Slide 13: STARD 2015 Flow Diagram Prototype
This is the STARD 2015 prototype of such a flow diagram. It illustrates the number of individuals that were potentially eligible in a particular study, those that were actually included, which index tests and reference standards the participants underwent, what the results of these tests were, and what was done in case of missing or inconclusive test results.
Slide 14: STARD Item #24: Test Results
Item 24: “Estimates of diagnostic accuracy and their precision (such as 95% confidence intervals).”
Diagnostic accuracy studies provide estimates of the ‘true’ accuracy of medical tests. The smaller the number of included participants, the larger the uncertainty will be that the calculated accuracy estimates actually represent the ‘true’ values. Therefore, it is recommended that authors not only report point estimates of accuracy, but also provide 95% confidence intervals around these estimates. Not doing so invites over-optimism about the performance of the test.
In the example, Debray and colleagues evaluated the diagnostic accuracy of the blood lactate- to-pyruvate molar ratio. In the Abstract, they report on a point estimate of specificity of 71%.
They also report a 95% confidence interval around this point estimate, which illustrates that the “true” specificity of the test under investigation has a 95% chance of lying between 20% and 96%. Because the authors provided these confidence intervals, the reader is immediately aware that this estimate of specificity is very imprecise, and should be interpreted with caution.
Slide 15: Utilization of STARD 2015
Who can or should use the STARD 2015 list of essential items? Authors can use it to make certain that the report of their diagnostic accuracy study is thorough and complete. They can use the list as a structured guidance when writing the report or they can use it before submitting the report to a journal to make sure that all the essential items are reported, and incorporate those that are missing. Peer reviewers and journal editors can use it to assess the completeness of submitted reports of diagnostic accuracy studies, and identify essential items that are missing.

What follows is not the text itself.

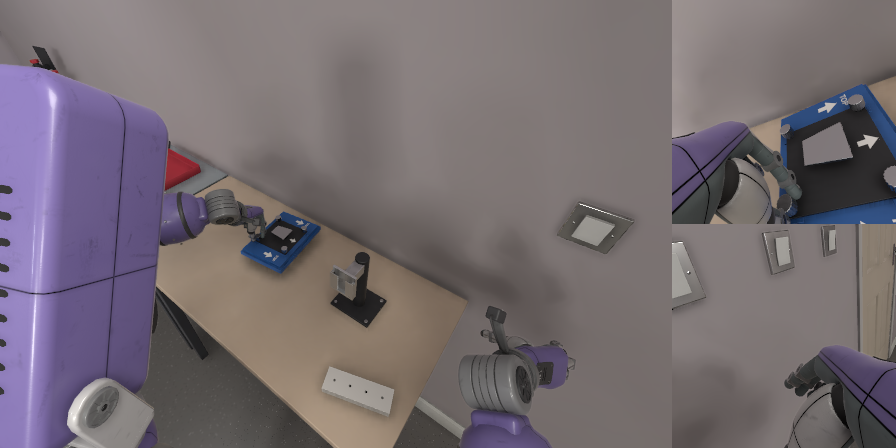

What are the advantages of using STARD 2015? If all essential applicable items are reported, the study will be more easily identified, easier to reproduce, and of value to the medical and scientific community. This is likely to improve the visibility and usefulness of study reports, thereby positively influencing its scientific impact. Adherence to reporting guidelines has also been positively associated with citation rates and journal impact factor. More than 200 journals now explicitly endorse STARD, including, for example, Lancet, JAMA, and Clinical Chemistry. This means that these journals require or recommend the use of STARD in their instructions to authors. Clinical Chemistry, for example, reports: “For studies of diagnostic accuracy of tests, complete the STARD Checklist for Evaluations of Diagnostic Accuracy electronically upon submission.”
Slide 16: Conclusions
In conclusion, suboptimal reporting of clinical diagnostic accuracy studies is considered to be one of the major sources of research waste, but one that is 100% preventable. Authors, peer reviewers, and journal editors should make every effort to ensure published study reports are sufficiently informative. STARD 2015 aims to improve the quality of reporting of diagnostic accuracy studies by providing a detailed list of 30 essential items that, if reported, facilitate the identification and reproducibility of the study, the assessment of risk of bias, and maximizes the clinical utility and applicability of the study.
Slide 17: References
Slide 18: Disclosures
Thank you for joining me on this Pearl of Laboratory Medicine on “Optimal Reporting of Diagnostic Accuracy Studies.”